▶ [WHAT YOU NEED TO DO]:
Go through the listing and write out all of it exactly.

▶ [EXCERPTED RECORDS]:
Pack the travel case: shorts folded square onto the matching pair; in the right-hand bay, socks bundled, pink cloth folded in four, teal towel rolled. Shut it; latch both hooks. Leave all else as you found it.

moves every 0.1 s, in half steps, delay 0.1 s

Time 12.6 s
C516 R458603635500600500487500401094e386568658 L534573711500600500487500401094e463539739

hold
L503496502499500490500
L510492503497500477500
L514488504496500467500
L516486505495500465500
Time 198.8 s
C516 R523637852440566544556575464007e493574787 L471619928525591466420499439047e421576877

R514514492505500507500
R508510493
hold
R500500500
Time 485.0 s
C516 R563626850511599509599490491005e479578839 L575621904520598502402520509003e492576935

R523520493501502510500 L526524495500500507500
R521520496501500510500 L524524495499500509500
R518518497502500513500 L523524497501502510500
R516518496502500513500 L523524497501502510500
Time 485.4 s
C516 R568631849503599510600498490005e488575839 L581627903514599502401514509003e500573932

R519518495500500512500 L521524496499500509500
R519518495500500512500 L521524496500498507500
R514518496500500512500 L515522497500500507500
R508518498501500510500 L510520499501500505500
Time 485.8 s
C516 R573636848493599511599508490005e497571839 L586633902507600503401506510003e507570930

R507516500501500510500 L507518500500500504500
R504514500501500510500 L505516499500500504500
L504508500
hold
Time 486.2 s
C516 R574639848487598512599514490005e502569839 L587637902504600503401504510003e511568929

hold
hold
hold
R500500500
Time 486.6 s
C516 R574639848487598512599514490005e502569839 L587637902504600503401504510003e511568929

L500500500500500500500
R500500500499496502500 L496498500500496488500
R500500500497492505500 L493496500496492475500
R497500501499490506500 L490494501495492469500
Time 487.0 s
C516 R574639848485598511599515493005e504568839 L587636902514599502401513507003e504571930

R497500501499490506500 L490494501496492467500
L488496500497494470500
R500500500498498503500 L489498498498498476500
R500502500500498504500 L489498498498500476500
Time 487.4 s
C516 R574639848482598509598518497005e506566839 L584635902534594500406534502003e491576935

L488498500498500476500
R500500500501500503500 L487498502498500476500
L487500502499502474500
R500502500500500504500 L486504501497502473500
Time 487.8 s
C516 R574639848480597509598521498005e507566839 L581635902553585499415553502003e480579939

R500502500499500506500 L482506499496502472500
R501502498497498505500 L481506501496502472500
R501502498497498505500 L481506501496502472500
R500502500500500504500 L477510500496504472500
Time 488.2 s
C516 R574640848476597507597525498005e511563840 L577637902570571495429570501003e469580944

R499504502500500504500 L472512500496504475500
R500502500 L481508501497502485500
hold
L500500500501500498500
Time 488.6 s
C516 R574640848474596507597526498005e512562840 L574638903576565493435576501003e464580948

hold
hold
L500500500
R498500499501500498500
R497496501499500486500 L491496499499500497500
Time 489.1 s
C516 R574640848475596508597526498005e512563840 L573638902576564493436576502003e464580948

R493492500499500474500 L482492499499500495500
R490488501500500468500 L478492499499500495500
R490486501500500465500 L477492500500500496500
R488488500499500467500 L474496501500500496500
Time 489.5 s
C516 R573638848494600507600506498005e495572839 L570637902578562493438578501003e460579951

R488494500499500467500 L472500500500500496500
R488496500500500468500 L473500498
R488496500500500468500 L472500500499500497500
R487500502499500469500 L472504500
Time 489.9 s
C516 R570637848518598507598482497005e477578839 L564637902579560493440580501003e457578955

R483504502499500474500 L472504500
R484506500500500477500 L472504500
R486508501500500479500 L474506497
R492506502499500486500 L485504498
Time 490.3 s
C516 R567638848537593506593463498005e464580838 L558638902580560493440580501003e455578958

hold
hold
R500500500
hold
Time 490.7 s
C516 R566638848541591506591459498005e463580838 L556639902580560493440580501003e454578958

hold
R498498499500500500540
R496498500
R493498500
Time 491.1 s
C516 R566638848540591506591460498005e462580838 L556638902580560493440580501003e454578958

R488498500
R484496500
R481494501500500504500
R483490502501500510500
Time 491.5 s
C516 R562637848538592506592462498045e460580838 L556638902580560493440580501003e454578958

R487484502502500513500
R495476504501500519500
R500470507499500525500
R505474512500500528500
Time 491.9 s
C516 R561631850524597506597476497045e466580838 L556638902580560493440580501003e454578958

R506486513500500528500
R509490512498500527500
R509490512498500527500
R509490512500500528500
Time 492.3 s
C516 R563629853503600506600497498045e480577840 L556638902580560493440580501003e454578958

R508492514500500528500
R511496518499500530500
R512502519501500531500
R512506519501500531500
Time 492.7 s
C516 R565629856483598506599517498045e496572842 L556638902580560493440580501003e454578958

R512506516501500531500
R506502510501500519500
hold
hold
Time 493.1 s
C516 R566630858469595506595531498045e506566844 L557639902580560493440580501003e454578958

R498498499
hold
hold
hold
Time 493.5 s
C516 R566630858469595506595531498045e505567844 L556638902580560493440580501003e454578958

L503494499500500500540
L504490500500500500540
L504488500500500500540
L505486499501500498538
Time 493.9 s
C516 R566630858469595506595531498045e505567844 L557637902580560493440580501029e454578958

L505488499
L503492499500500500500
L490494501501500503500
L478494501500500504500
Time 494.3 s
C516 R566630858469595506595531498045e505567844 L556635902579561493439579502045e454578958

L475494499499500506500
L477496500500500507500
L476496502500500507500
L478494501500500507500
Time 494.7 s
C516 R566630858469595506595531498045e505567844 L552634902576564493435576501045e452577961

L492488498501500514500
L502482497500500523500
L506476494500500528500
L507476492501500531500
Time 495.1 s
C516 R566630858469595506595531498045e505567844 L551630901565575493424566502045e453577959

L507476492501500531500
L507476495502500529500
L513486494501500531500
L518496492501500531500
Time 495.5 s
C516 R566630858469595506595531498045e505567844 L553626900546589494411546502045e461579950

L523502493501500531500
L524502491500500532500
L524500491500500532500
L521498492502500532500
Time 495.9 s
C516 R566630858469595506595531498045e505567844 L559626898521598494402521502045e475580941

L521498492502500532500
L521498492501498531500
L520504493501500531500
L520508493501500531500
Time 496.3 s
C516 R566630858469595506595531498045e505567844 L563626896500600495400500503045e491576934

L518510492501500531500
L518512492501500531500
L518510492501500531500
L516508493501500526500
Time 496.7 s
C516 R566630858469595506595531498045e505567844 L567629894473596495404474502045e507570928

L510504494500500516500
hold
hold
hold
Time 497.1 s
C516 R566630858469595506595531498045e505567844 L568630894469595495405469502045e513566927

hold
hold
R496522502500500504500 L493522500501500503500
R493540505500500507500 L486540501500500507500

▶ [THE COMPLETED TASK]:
Pack the travel case: shorts folded square onto the matching pair; in the right-hand bay, socks bundled, pink cloth folded in four, teal towel rolled. Shut it; latch both hooks. Leave all else as you found it.

moves every 0.1 s, in half steps, delay 0.1 s

Time 12.6 s
C516 R458603635500600500487500401094e386568658 L534573711500600500487500401094e463539739

hold
L503496502499500490500
L510492503497500477500
L514488504496500467500
L516486505495500465500
Time 198.8 s
C516 R523637852440566544556575464007e493574787 L471619928525591466420499439047e421576877

R514514492505500507500
R508510493
hold
R500500500
Time 485.0 s
C516 R563626850511599509599490491005e479578839 L575621904520598502402520509003e492576935

R523520493501502510500 L526524495500500507500
R521520496501500510500 L524524495499500509500
R518518497502500513500 L523524497501502510500
R516518496502500513500 L523524497501502510500
Time 485.4 s
C516 R568631849503599510600498490005e488575839 L581627903514599502401514509003e500573932

R519518495500500512500 L521524496499500509500
R519518495500500512500 L521524496500498507500
R514518496500500512500 L515522497500500507500
R508518498501500510500 L510520499501500505500
Time 485.8 s
C516 R573636848493599511599508490005e497571839 L586633902507600503401506510003e507570930

R507516500501500510500 L507518500500500504500
R504514500501500510500 L505516499500500504500
L504508500
hold
Time 486.2 s
C516 R574639848487598512599514490005e502569839 L587637902504600503401504510003e511568929

hold
hold
hold
R500500500
Time 486.6 s
C516 R574639848487598512599514490005e502569839 L587637902504600503401504510003e511568929

L500500500500500500500
R500500500499496502500 L496498500500496488500
R500500500497492505500 L493496500496492475500
R497500501499490506500 L490494501495492469500
Time 487.0 s
C516 R574639848485598511599515493005e504568839 L587636902514599502401513507003e504571930

R497500501499490506500 L490494501496492467500
L488496500497494470500
R500500500498498503500 L489498498498498476500
R500502500500498504500 L489498498498500476500
Time 487.4 s
C516 R574639848482598509598518497005e506566839 L584635902534594500406534502003e491576935

L488498500498500476500
R500500500501500503500 L487498502498500476500
L487500502499502474500
R500502500500500504500 L486504501497502473500
Time 487.8 s
C516 R574639848480597509598521498005e507566839 L581635902553585499415553502003e480579939

R500502500499500506500 L482506499496502472500
R501502498497498505500 L481506501496502472500
R501502498497498505500 L481506501496502472500
R500502500500500504500 L477510500496504472500
Time 488.2 s
C516 R574640848476597507597525498005e511563840 L577637902570571495429570501003e469580944

R499504502500500504500 L472512500496504475500
R500502500 L481508501497502485500
hold
L500500500501500498500
Time 488.6 s
C516 R574640848474596507597526498005e512562840 L574638903576565493435576501003e464580948

hold
hold
L500500500
R498500499501500498500
R497496501499500486500 L491496499499500497500
Time 489.1 s
C516 R574640848475596508597526498005e512563840 L573638902576564493436576502003e464580948

R493492500499500474500 L482492499499500495500
R490488501500500468500 L478492499499500495500
R490486501500500465500 L477492500500500496500
R488488500499500467500 L474496501500500496500
Time 489.5 s
C516 R573638848494600507600506498005e495572839 L570637902578562493438578501003e460579951

R488494500499500467500 L472500500500500496500
R488496500500500468500 L473500498
R488496500500500468500 L472500500499500497500
R487500502499500469500 L472504500
Time 489.9 s
C516 R570637848518598507598482497005e477578839 L564637902579560493440580501003e457578955

R483504502499500474500 L472504500
R484506500500500477500 L472504500
R486508501500500479500 L474506497
R492506502499500486500 L485504498
Time 490.3 s
C516 R567638848537593506593463498005e464580838 L558638902580560493440580501003e455578958

hold
hold
R500500500
hold
Time 490.7 s
C516 R566638848541591506591459498005e463580838 L556639902580560493440580501003e454578958

hold
R498498499500500500540
R496498500
R493498500
Time 491.1 s
C516 R566638848540591506591460498005e462580838 L556638902580560493440580501003e454578958

R488498500
R484496500
R481494501500500504500
R483490502501500510500
Time 491.5 s
C516 R562637848538592506592462498045e460580838 L556638902580560493440580501003e454578958

R487484502502500513500
R495476504501500519500
R500470507499500525500
R505474512500500528500
Time 491.9 s
C516 R561631850524597506597476497045e466580838 L556638902580560493440580501003e454578958

R506486513500500528500
R509490512498500527500
R509490512498500527500
R509490512500500528500
Time 492.3 s
C516 R563629853503600506600497498045e480577840 L556638902580560493440580501003e454578958

R508492514500500528500
R511496518499500530500
R512502519501500531500
R512506519501500531500
Time 492.7 s
C516 R565629856483598506599517498045e496572842 L556638902580560493440580501003e454578958

R512506516501500531500
R506502510501500519500
hold
hold
Time 493.1 s
C516 R566630858469595506595531498045e506566844 L557639902580560493440580501003e454578958

R498498499
hold
hold
hold
Time 493.5 s
C516 R566630858469595506595531498045e505567844 L556638902580560493440580501003e454578958

L503494499500500500540
L504490500500500500540
L504488500500500500540
L505486499501500498538
Time 493.9 s
C516 R566630858469595506595531498045e505567844 L557637902580560493440580501029e454578958

L505488499
L503492499500500500500
L490494501501500503500
L478494501500500504500
Time 494.3 s
C516 R566630858469595506595531498045e505567844 L556635902579561493439579502045e454578958

L475494499499500506500
L477496500500500507500
L476496502500500507500
L478494501500500507500
Time 494.7 s
C516 R566630858469595506595531498045e505567844 L552634902576564493435576501045e452577961

L492488498501500514500
L502482497500500523500
L506476494500500528500
L507476492501500531500
Time 495.1 s
C516 R566630858469595506595531498045e505567844 L551630901565575493424566502045e453577959

L507476492501500531500
L507476495502500529500
L513486494501500531500
L518496492501500531500
Time 495.5 s
C516 R566630858469595506595531498045e505567844 L553626900546589494411546502045e461579950

L523502493501500531500
L524502491500500532500
L524500491500500532500
L521498492502500532500
Time 495.9 s
C516 R566630858469595506595531498045e505567844 L559626898521598494402521502045e475580941

L521498492502500532500
L521498492501498531500
L520504493501500531500
L520508493501500531500
Time 496.3 s
C516 R566630858469595506595531498045e505567844 L563626896500600495400500503045e491576934

L518510492501500531500
L518512492501500531500
L518510492501500531500
L516508493501500526500
Time 496.7 s
C516 R566630858469595506595531498045e505567844 L567629894473596495404474502045e507570928

L510504494500500516500
hold
hold
hold
Time 497.1 s
C516 R566630858469595506595531498045e505567844 L568630894469595495405469502045e513566927

hold
hold
R496522502500500504500 L493522500501500503500
R493540505500500507500 L486540501500500507500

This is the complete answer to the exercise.